On the employer side, there are some downsides as well. Occasionally, a provider refuses to accept the TPA rate, and then we have to fight it. This is rare, and only happens in about 1% of claims, but it does happen. My team manages this when it happens, so it means time, effort, and therefore money for us. Occasionally, our team decides to settle and pay over the 150% of Medicare, and that is also a cost we bear, but again, it’s rare. Even when there is not a fight, employees are inevitably going to come to Human Resources when they have claims or bills that arrive and they are not educated on the process yet. So it does cost us, but the costs go down over time.

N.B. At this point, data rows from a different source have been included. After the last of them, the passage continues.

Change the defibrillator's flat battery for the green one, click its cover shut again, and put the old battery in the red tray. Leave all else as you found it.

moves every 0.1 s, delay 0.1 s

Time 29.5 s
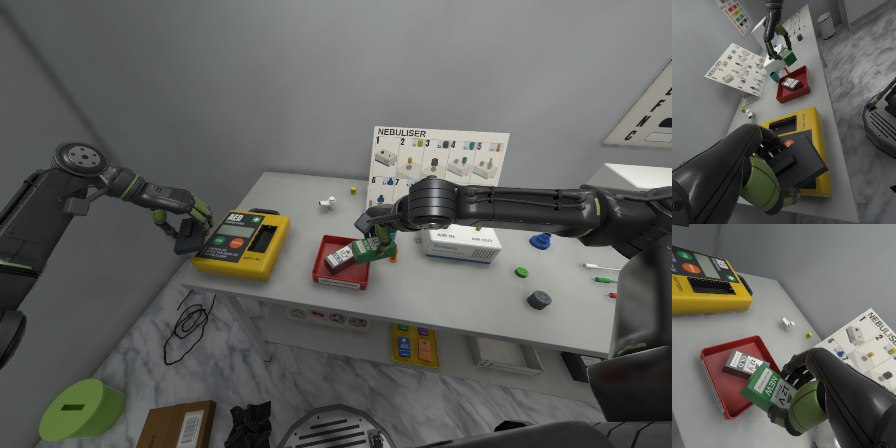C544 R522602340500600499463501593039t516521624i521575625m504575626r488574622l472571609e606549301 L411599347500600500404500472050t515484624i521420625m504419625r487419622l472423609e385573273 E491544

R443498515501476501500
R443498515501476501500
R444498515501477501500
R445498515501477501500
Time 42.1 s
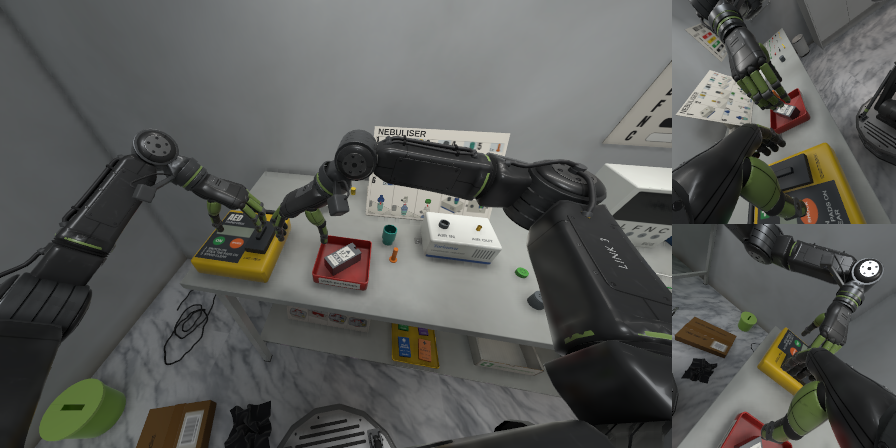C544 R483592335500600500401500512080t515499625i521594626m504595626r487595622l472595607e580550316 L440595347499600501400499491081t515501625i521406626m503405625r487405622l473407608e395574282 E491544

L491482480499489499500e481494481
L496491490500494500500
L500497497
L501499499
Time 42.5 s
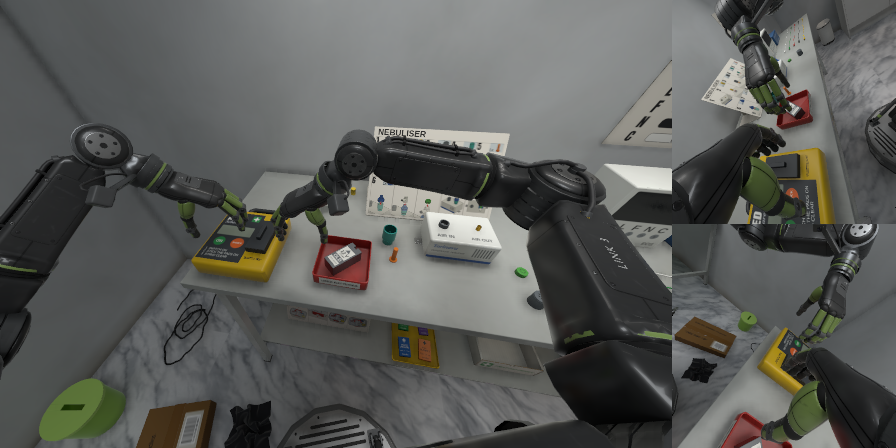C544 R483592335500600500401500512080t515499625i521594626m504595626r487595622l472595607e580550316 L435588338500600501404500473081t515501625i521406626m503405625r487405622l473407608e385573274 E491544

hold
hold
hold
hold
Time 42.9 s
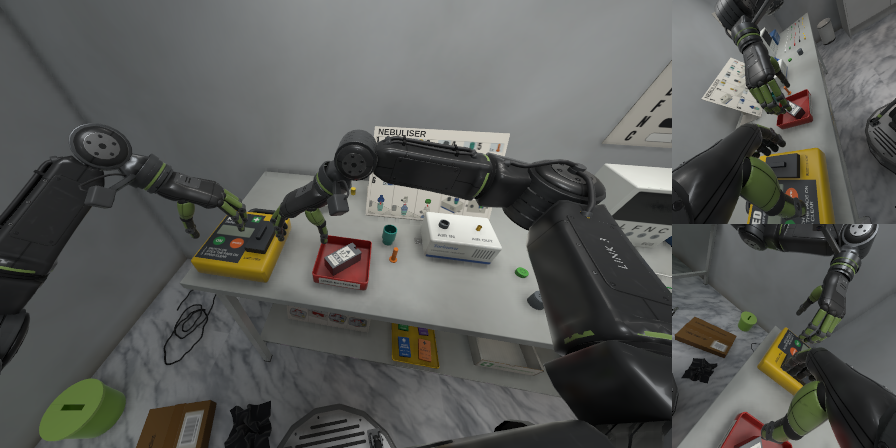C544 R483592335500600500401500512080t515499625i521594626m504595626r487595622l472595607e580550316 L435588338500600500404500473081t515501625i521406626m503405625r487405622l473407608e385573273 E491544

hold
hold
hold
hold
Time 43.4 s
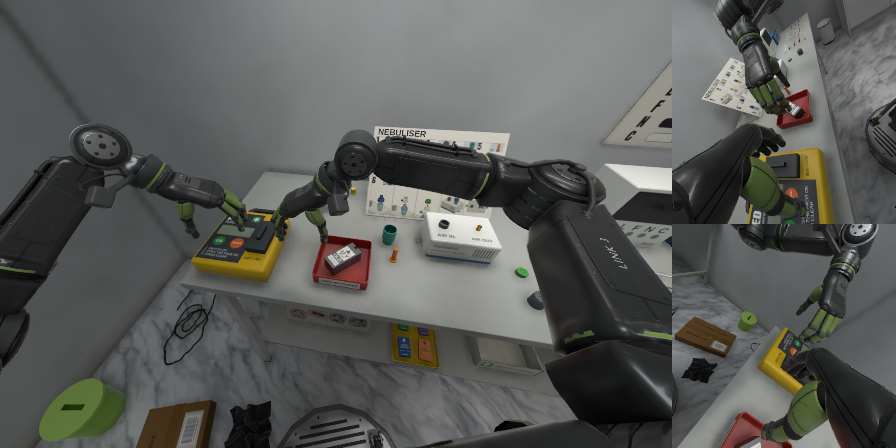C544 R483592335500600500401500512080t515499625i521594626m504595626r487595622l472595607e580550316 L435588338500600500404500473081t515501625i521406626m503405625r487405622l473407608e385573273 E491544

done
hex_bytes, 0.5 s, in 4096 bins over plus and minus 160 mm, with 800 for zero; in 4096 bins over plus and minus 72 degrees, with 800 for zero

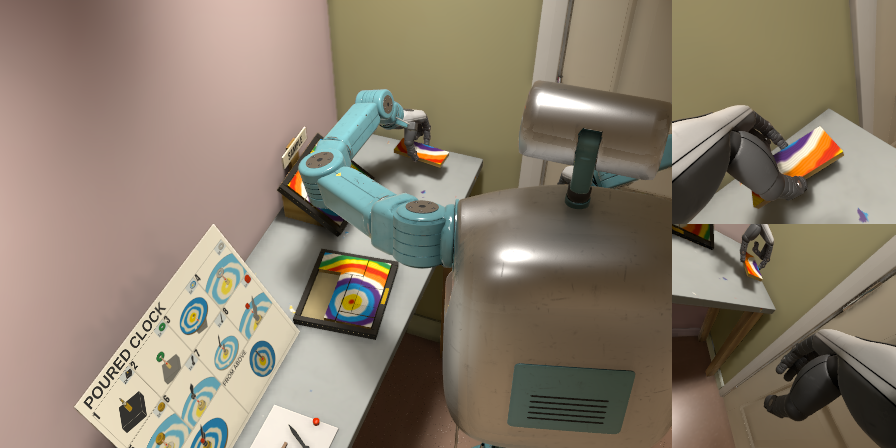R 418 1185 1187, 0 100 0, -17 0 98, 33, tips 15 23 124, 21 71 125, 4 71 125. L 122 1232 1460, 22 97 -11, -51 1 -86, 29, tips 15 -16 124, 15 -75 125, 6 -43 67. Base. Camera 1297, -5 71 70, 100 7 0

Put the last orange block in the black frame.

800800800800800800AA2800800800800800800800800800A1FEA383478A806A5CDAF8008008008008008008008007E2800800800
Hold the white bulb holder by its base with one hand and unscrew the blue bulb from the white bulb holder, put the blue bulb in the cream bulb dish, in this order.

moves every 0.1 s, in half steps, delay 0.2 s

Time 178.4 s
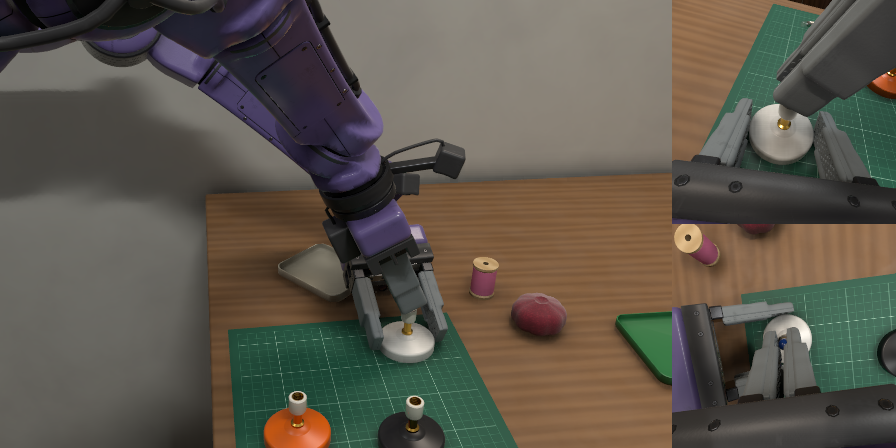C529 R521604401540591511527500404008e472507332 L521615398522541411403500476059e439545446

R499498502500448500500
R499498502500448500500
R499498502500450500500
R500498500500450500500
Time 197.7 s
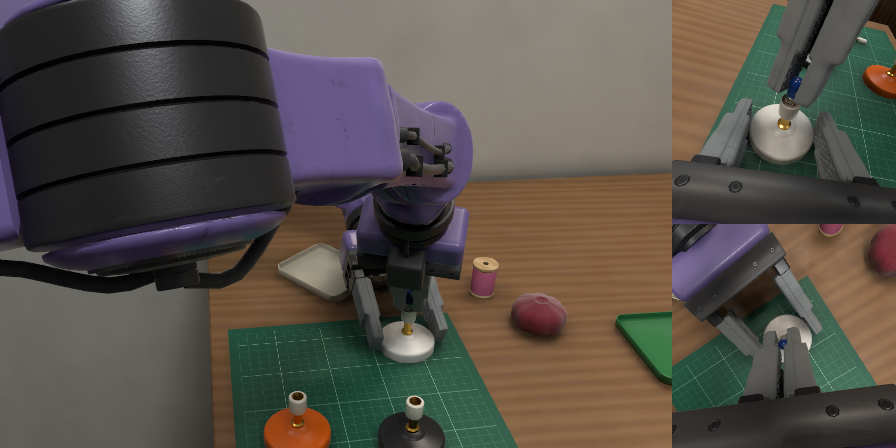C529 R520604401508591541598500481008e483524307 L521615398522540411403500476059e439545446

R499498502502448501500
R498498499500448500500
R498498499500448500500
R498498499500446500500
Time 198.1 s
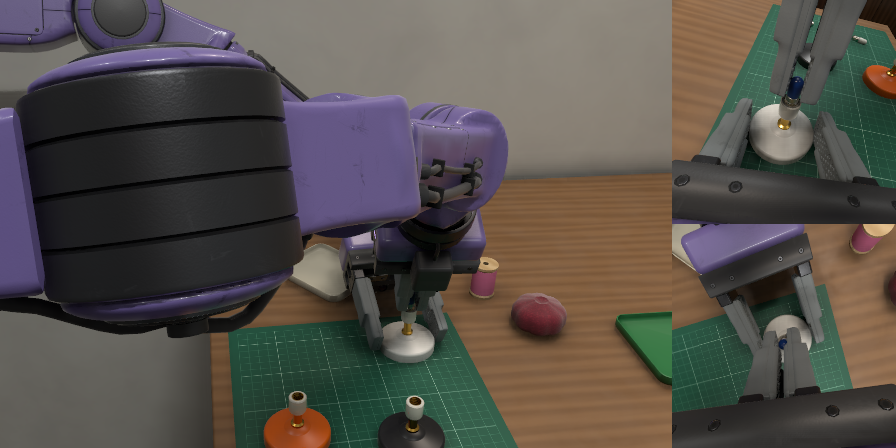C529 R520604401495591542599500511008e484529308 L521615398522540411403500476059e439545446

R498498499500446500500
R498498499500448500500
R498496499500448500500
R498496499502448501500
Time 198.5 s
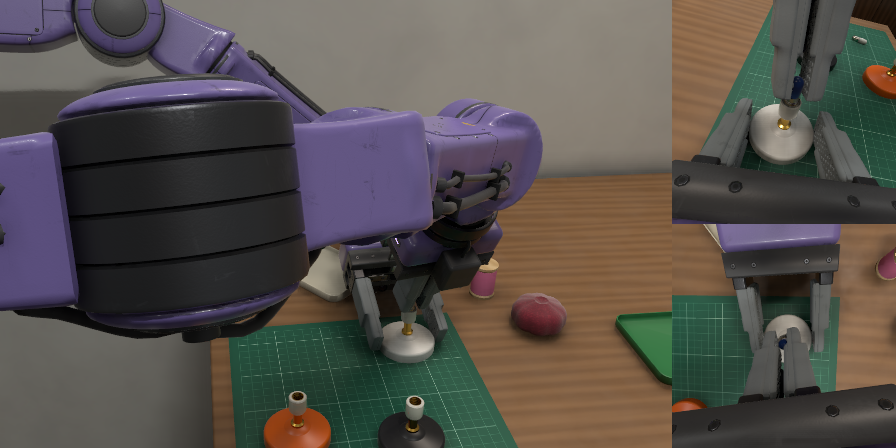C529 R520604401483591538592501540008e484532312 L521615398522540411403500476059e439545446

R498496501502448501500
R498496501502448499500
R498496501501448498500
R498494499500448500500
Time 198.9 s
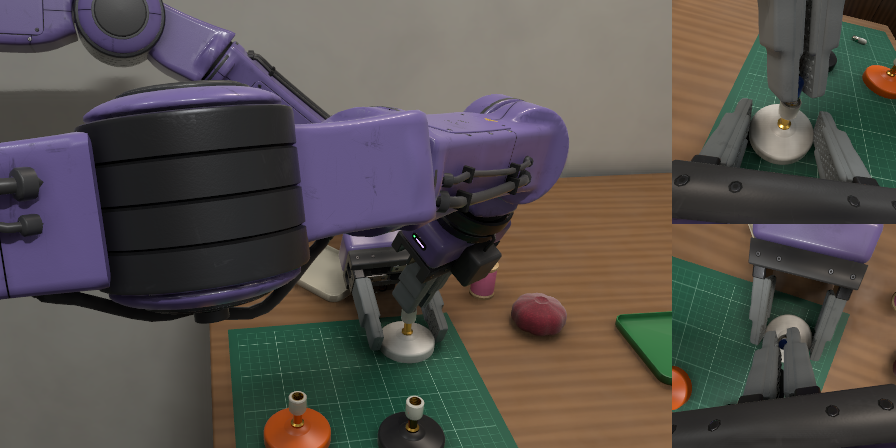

Despite initial hurdles and trepidation, RBP is gaining traction within our team. In year three, enrollment numbers have grown to about 2/3 of the company. This evolution underscores the growing acceptance and efficacy of RBP in mitigating healthcare costs. Our progress with this initiative so far is encouraging. I can envision a healthcare landscape where RBP becomes the norm at Stotz, obviating the need for traditional plans. The benefits are palpable: reduced administrative burdens once everyone gets used to the new program, stabilized premiums, and empowered employees making informed healthcare choices.
For us, reference-based pricing has been a game-changer in a healthcare landscape fraught with escalating costs. We are self-insured, and that is an important part of why this makes sense for us. Beyond that, the tolerance of your employees to try something new and the expertise on your team to manage the transition are the only other critical ingredients. It’s a great program. By anchoring itself on transparent reimbursement rates and empowering employees with cost-effective options, we believe that RBP could be the path to vastly improved affordability and accessibility in healthcare, not just for us, but for many companies.